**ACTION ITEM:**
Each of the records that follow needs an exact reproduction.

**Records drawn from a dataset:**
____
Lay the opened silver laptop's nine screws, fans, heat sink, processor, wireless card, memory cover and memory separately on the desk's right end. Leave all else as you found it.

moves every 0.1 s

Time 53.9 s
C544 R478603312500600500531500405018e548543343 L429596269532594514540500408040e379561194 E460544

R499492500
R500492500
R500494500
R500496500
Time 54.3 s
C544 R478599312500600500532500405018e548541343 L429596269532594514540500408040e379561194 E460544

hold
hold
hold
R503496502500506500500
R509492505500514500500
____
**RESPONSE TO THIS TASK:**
Lay the opened silver laptop's nine screws, fans, heat sink, processor, wireless card, memory cover and memory separately on the desk's right end. Leave all else as you found it.

moves every 0.1 s

Time 53.9 s
C544 R478603312500600500531500405018e548543343 L429596269532594514540500408040e379561194 E460544

R499492500
R500492500
R500494500
R500496500
Time 54.3 s
C544 R478599312500600500532500405018e548541343 L429596269532594514540500408040e379561194 E460544

hold
hold
hold
R503496502500506500500
R509492505500514500500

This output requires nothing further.